Il divieto di proposizione di domande nuove sancito dall’articolo 345 cod. proc. civ.

Corte di Cassazione, civile, Ordinanza|15 aprile 2021| n. 9891.

Il divieto di proposizione di domande nuove sancito dall’articolo 345 cod. proc. civ. per il giudizio d’appello, applicabile anche nel giudizio di rinvio, riguarda non soltanto le domande e le eccezioni in senso stretto, ma altresì le contestazioni in punto di fatto non esplicate in primo grado, poiché l’ammissione di simili contestazioni in secondo grado trasformerebbe il giudizio d’appello da mera “revisio prioris instantiae” in “iudicium novum”, modello quest’ultimo estraneo al vigente ordinamento processuale .

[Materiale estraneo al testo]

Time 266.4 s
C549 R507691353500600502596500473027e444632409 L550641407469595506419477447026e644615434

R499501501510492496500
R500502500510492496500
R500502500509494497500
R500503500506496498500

Ordinanza|15 aprile 2021| n. 9891

Data udienza 18 febbraio 2021

Integrale

Tag/parola chiave: Impugnazioni – Divieto di proposizione di domande – Articolo 345 c.p.c. – Giudizio d’appello – Contestazioni in punto di fatto non esplicate nella fase di primo grado – Divieto di riproposizione

REPUBBLICA ITALIANA

IN NOME DEL POPOLO ITALIANO

LA CORTE SUPREMA DI CASSAZIONE

SEZIONE SESTA CIVILE

SOTTOSEZIONE 3

Composta dagli Ill.mi Sigg.ri Magistrati:

Dott. AMENDOLA Adelaide – Presidente

Dott. FIECCONI Francesca – Consigliere

Dott. CIRILLO Francesco Maria – rel. Consigliere

Dott. IANNELLO Emilio – Consigliere

Dott. ROSSETTI Marco – Consigliere

ha pronunciato la seguente:

ORDINANZA
sul ricorso 9415-2019 proposto da:
(OMISSIS), elettivamente domiciliato in (OMISSIS), presso lo studio dell’avvocato (OMISSIS), rappresentato e difeso dagli avvocati (OMISSIS), (OMISSIS);
– ricorrente –
contro
PRESIDENZA DEL CONSIGLIO DEI MINISTRI, in persona del Presidente del Consiglio dei ministri pro tempore, elettivamente domiciliata in ROMA, VIA DEI PORTOGHESI 12, presso l’AVVOCATURA GENERALE DELLO STATO, che la rappresenta e difende ope legis;
– resistente –
e contro
MINISTERO DELL’ISTRUZIONE, UNIVERSITA’ E RICERCA, MINISTERO DELLA SALUTE, MINISTERO DELL’ECONOMIA E DELLE FINANZE, UNIVERSITA’ DEGLI STUDI DI NAPOLI FEDERICO II;
– intimati –
avverso la sentenza n. 39/2019 della CORTE D’APPELLO di ROMA, depositata il 08/01/2019;
udita la relazione della causa svolta nella camera di consiglio non partecipata del 18/02/2021 dal Consigliere Relatore Dott. FRANCESCO MARIA CIRILLO.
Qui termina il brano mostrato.